«Мне кажется, что последние десять лет в русской словесности обнаруживается качественно новое явление, — писал Сваровский в предисловии к 44-му номеру „РЕЦ’а”. — Его основные внешние признаки: повествовательность и, как правило, ярко выраженная необычность, острота тем и сюжетов, а также концентрация смыслов не на реальной личности автора и его лирическом высказывании, а на некоем метафизическом и часто скрытом смысле происходящего, находящемся всегда за пределами текста. <…> Мне кажется, что проблема <…> решается путем полного отчуждения <…> автора от конкретных высказываний и действий героев, от линейных смыслов текста (как это давно уже делается в постмодернистской литературе). Но при этом автор практикует системное нелинейное высказывание, подводя читателя к некоему переживанию, мысли, ощущению при помощи совокупности многочисленных элементов: образов, лексики, системных смыслов текста».
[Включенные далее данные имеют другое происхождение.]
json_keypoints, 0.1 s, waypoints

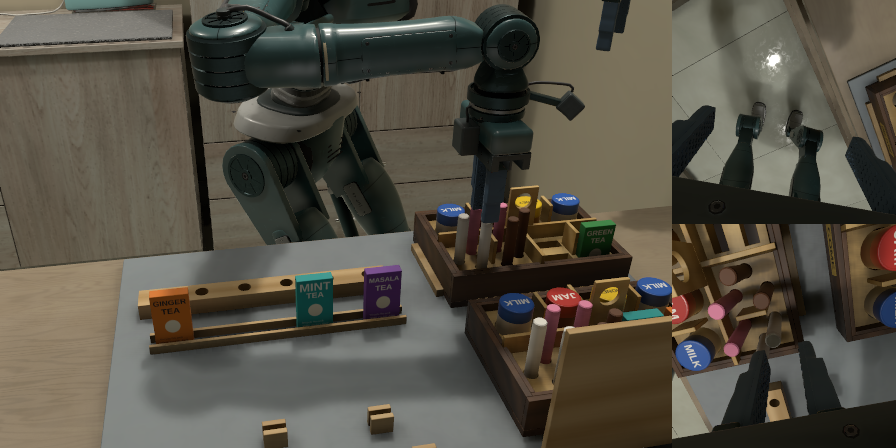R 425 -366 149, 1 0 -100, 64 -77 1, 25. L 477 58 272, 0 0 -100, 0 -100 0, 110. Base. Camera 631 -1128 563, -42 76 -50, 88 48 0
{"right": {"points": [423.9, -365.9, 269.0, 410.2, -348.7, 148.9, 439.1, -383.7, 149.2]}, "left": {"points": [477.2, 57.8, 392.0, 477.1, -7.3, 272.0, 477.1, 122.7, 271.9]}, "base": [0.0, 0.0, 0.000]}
Как это бывает с авторами манифестов, в наибольшей степени Сваровский написал все-таки о себе — особенно если говорить о необычности сюжетов. Произведения Сваровского часто используют в пародийном, переосмысленном виде сюжеты кичевой — или, пользуясь другим языком, трэшевой — фантастики, связанные с пришельцами и путешествиями во времени. Другие авторы, которых Сваровский и Ровинский включили в «новый эпос» — хотя, повторю, это не направление, а скорее общая тенденция, — разрабатывают сюжеты впечатляющие, но все же в среднем менее экзотические: Андрей Родионов пишет тоже о пришельцах, однако чаще — о жизни криминализированных пригородов, коммунальных квартир, где живут малознакомые люди, приехавшие в Москву на заработки, или о компаниях полунищей богемы; Борис Херсонский — о жизни «простых советских людей», именно советских, но увиденных из внеположной советской действительности системы координат (что это за система — будет сказано чуть дальше), или об историях восточноевропейских евреев, запечатленных на фотографиях, которые в стихотворении описаны, но в книге не репродуцированы (сборник «Семейный архив»), или об истории незнаменитых, «рядовых» икон (цикл «Иконная лавка»)…
Папа пять лет как расстрелян. Мама пять лет как в тюрьме.
Сорок второй. У дочери — только фронт на уме.
Вроде бы взяли, явилась в часть, а там не берут.
Единственный выход — самоотверженный труд.
Девушка едет на пароходике. Продукты — сухим пайком.
Отвернувшись, сосет сухарик, от соседки тайком.
Доберется до места — нужно сразу явиться в райком.
Пароходик плывет. Облака затягивают небосклон.